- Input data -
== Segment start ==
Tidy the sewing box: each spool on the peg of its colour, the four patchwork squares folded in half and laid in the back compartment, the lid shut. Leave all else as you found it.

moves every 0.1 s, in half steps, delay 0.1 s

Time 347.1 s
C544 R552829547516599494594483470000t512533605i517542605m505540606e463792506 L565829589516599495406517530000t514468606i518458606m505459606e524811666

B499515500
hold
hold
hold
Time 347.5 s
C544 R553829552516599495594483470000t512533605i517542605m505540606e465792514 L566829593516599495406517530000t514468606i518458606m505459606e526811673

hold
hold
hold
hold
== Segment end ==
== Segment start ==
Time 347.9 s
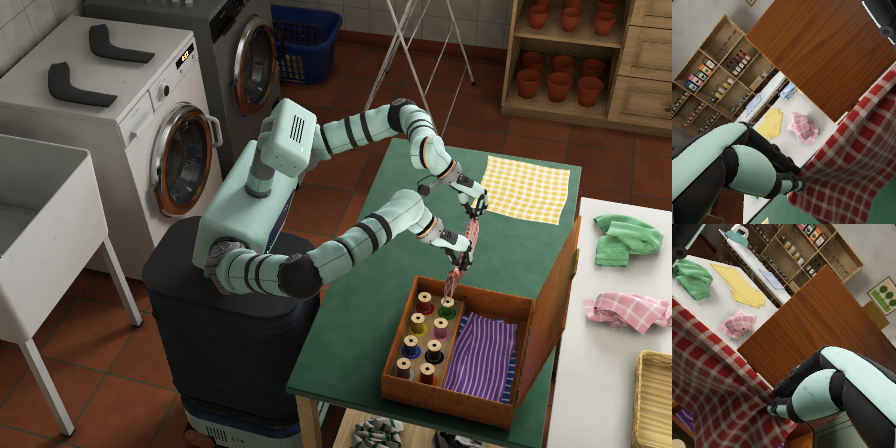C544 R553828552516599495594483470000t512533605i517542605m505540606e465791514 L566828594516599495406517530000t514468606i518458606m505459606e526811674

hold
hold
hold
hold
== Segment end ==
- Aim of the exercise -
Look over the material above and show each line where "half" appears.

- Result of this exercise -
Tidy the sewing box: each spool on the peg of its colour, the four patchwork squares folded in half and laid in the back compartment, the lid shut. Leave all else as you found it.
moves every 0.1 s, in half steps, delay 0.1 s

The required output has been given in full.